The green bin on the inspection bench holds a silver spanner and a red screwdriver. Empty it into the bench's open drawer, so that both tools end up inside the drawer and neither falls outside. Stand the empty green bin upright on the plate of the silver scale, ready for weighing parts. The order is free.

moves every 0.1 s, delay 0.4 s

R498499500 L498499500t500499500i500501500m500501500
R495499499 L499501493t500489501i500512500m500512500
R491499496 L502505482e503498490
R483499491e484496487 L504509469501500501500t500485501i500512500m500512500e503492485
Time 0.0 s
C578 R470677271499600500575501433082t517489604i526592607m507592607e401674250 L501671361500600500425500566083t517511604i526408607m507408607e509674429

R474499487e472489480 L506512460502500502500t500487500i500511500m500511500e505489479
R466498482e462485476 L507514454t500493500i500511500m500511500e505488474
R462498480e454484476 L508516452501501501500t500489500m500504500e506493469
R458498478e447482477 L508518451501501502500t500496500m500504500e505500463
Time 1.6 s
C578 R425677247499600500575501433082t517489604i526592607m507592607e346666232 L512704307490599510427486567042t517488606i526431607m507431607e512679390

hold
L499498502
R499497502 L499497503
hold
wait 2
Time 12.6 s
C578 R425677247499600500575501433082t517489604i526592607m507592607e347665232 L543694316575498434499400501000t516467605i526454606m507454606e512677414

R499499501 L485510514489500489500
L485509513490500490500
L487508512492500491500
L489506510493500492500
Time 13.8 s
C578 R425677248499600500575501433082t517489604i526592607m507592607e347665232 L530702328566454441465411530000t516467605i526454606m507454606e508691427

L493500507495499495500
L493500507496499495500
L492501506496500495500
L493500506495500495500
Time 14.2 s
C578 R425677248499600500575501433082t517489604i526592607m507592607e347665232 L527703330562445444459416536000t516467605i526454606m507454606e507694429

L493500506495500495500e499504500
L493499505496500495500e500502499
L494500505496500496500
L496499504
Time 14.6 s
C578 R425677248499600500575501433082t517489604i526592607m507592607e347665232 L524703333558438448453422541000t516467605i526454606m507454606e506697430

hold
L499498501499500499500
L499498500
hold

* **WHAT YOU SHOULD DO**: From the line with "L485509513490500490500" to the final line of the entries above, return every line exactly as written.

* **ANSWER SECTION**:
L485509513490500490500
L487508512492500491500
L489506510493500492500
Time 13.8 s
C578 R425677248499600500575501433082t517489604i526592607m507592607e347665232 L530702328566454441465411530000t516467605i526454606m507454606e508691427

L493500507495499495500
L493500507496499495500
L492501506496500495500
L493500506495500495500
Time 14.2 s
C578 R425677248499600500575501433082t517489604i526592607m507592607e347665232 L527703330562445444459416536000t516467605i526454606m507454606e507694429

L493500506495500495500e499504500
L493499505496500495500e500502499
L494500505496500496500
L496499504
Time 14.6 s
C578 R425677248499600500575501433082t517489604i526592607m507592607e347665232 L524703333558438448453422541000t516467605i526454606m507454606e506697430

hold
L499498501499500499500
L499498500
hold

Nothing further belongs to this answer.